黑皮男說著,就轉身走到丁一樺面前,目中無人地昂着黑臉說:“你小子是從哪裏來的?竟然敢管我們陸總的家事,還敢打他們一家人,你吃了豹子膽了?是不是活得不耐煩了?”
丁一樺義正詞嚴地說:“陸少法是個流氓老闆,他欺男霸女,容忍一家人扒光一個被害女孩的衣服,品質惡劣,行為卑鄙,你應該去教訓他才對。”
“洪總,不要跟他啰蘇,快打死他!”陸少法在後面急得大喊。
不知道從什麼時候起,社會上也稱道上混的小頭目為老總了,反正誰都是老總。
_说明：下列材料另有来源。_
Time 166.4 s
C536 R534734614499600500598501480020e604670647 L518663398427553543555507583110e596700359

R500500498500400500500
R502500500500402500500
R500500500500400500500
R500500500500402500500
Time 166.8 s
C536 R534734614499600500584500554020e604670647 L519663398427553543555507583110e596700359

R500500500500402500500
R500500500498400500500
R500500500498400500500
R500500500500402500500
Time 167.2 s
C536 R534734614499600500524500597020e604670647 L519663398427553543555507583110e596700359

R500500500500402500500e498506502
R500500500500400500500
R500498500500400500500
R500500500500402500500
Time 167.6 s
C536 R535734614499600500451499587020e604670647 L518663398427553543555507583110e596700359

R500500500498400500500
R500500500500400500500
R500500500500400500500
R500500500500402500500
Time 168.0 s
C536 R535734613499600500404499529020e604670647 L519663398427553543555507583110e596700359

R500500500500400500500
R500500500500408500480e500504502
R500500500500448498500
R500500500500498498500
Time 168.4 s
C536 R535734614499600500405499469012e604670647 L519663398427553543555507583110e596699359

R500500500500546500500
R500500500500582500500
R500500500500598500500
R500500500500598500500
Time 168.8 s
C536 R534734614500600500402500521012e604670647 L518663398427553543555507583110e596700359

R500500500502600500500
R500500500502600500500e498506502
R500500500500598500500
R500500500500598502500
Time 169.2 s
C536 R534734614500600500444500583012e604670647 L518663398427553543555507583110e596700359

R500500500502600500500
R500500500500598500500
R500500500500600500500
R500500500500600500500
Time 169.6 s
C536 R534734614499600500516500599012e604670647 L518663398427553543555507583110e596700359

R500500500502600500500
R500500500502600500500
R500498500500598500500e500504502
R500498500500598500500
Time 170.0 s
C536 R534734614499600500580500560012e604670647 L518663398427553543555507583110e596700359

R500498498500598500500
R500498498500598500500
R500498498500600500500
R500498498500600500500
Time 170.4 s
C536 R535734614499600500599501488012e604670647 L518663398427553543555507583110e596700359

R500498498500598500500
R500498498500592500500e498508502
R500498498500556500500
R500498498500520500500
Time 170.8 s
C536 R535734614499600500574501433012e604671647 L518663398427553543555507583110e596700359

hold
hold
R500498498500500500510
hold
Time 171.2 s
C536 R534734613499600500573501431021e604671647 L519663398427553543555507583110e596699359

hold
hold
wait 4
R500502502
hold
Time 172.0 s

真是老總滿街走,騙子到處有啊!
洪黑皮聽到陸少法的喊聲,就揮起雙拳,出其不意地明丁一樺的頭部夾擊上來。他想讓他沒法躲閃,往右躲有右拳,往左閃來左拳,一記將他打悶,然後打死。
丁一樺不慌不忙地抬起左右兩手來架他的雙拳。他知道今天這個陣勢,必須一記把這個頭目擊潰,讓他們潰不成軍,像只沒頭的蒼蠅,自亂陣腳。否則,在頭目的指揮下,這麼多混混揮刀舉棍上來圍擊它,他就會招架不住,被他們剁成肉漿。
丁一樺在兩手上架時運足內勁,“啪啪”,只聽兩聲悶響,洪黑皮的兩條胳膊猛地往後上揚,身子倒退着跌飛出去。跌出去十多米遠,他的身子重重地撞在後面一輛麵包車上,“喯”地一聲,被彈跌到地上,再也爬不起來。。